Profile Image for Levi.
120 reviews5 followers
July 11, 2008
I don't even know how to begin to describe this book. It is bizarre, surreal, awkward, hilarious and touching all at once (or in rapid succession, at least). I happened to also get Krusoe's Girl Factory from the library at the same time, so I'm looking forward to delving into that next. His is without a doubt a unique literary voice that I'm glad to have found.
Profile Image for Jamie Felton.
103 reviews183 followers
May 7, 2009
Reading this reminded me of A.M. Homes' This Book Will Save Your Life. It has the same matter-of-fact storytelling style and the same surreal, impossible events that become believable and logical as a result of Krusoe's ability to create realism and truth out of coincidence and implausibility. I loved it.
Profile Image for Carrie.
241 reviews
December 10, 2008
This is probably the weirdest book I have ever read, but it does make you think about fate, infatuation etc. I can't recommend it due to the sexual references which are random, completely inappropriate, and do not add to the plotline other than to make you think the author is disturbed.
Profile Image for Louis.
503 reviews21 followers
April 7, 2011
I read this book while taking Jim Krusoe's fiction writing courses at Santa Monica College. It combines two genres you don't see often, sci-fi and romance. One of the most unique takes on the the ability to find a lasting love I've ever read.
243 reviews
July 31, 2015
I actually gave up on this book after less than 50 pages. It was just so poorly written, boring, unbelievable, and self-indulgent. I find it hard to believe the author is an instructor at a college.
Profile Image for Kelly.
1,068 reviews27 followers
June 21, 2022

I've gone back and forth on what to rate this one. Really it's probably about 2.5 stars, but for nicety sake I'm rounding up. There was much about Krusoe's style that I liked; however, the story was entirely unrealistic and not in a fun way.

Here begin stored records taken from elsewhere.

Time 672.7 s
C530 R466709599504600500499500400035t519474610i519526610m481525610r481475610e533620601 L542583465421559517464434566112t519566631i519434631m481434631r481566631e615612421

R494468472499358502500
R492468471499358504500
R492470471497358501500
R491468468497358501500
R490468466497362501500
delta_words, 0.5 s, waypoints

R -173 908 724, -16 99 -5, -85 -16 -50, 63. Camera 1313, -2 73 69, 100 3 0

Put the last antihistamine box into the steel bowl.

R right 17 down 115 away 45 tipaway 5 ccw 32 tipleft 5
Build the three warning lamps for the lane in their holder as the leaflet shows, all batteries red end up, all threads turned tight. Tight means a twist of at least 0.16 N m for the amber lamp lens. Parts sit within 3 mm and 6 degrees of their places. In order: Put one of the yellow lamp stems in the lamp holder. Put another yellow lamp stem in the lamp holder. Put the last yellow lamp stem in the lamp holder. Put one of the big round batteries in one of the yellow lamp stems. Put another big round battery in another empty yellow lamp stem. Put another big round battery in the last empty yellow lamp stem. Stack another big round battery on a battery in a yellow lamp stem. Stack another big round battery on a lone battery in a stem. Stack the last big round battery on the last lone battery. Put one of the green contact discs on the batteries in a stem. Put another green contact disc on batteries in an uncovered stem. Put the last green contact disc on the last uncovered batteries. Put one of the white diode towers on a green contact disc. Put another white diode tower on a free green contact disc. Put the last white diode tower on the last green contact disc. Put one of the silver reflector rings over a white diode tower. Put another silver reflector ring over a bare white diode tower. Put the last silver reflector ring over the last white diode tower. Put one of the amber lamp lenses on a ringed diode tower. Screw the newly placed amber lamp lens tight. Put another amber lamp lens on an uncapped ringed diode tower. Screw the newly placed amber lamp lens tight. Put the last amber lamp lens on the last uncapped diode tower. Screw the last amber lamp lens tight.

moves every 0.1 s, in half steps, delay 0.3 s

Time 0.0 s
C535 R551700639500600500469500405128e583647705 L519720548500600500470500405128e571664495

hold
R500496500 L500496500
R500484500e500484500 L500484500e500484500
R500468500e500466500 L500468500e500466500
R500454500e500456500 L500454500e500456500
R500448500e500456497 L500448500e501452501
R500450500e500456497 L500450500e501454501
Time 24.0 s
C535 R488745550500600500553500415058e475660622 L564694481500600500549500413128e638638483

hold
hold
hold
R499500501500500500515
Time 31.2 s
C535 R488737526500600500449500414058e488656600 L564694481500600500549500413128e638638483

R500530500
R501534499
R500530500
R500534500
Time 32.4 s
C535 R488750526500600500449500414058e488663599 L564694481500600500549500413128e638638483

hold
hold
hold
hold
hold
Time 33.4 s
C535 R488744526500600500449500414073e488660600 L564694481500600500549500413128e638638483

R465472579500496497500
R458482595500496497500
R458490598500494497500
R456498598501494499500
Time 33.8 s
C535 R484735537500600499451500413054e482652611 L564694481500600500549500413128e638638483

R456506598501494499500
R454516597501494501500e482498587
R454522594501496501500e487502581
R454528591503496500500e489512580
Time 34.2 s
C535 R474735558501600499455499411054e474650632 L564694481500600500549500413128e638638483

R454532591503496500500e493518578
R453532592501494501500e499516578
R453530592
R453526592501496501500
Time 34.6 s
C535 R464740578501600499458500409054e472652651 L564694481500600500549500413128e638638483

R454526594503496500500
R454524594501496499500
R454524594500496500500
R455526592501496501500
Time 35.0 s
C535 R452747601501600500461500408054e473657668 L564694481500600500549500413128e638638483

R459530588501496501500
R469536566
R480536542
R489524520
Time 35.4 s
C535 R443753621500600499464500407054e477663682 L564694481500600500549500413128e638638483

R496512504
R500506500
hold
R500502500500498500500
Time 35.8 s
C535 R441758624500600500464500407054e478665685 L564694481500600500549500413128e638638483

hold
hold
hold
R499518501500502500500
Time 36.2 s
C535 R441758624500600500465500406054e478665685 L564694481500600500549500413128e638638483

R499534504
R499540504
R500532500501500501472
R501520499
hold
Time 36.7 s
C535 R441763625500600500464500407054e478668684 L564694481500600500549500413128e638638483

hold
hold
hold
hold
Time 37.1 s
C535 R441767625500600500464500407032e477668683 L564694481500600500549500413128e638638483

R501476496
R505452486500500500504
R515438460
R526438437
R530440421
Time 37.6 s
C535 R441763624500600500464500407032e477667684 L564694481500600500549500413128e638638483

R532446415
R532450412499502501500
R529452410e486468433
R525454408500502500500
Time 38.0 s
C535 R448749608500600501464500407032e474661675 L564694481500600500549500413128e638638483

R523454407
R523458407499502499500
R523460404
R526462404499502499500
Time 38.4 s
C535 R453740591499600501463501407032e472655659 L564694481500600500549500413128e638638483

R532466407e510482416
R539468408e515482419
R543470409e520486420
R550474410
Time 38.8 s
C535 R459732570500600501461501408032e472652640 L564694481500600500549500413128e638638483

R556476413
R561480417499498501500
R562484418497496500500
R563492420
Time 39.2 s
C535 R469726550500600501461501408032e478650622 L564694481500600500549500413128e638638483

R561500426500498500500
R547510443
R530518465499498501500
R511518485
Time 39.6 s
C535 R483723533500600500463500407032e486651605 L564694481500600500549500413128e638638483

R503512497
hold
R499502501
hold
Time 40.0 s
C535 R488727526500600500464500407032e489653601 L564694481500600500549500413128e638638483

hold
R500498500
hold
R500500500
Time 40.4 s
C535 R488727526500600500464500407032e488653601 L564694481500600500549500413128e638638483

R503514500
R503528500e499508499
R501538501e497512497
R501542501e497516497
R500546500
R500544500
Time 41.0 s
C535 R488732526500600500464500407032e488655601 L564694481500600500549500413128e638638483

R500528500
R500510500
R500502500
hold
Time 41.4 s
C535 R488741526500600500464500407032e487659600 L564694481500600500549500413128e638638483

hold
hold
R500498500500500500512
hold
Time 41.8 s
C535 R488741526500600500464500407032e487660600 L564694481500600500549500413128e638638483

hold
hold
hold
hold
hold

Profile Image for Stephanie.
24 reviews5 followers
July 5, 2008
strange, lovely...but i never became fully engaged by it. now i have to move on to school books. goodbye fiction!
Profile Image for Jason Walker.
149 reviews5 followers
January 18, 2010
Clever and strange and still very readable. This became one of my favorite books in 2003. I just found myself reminiscing about it this weekend. It may someday be on my list of all time favorites.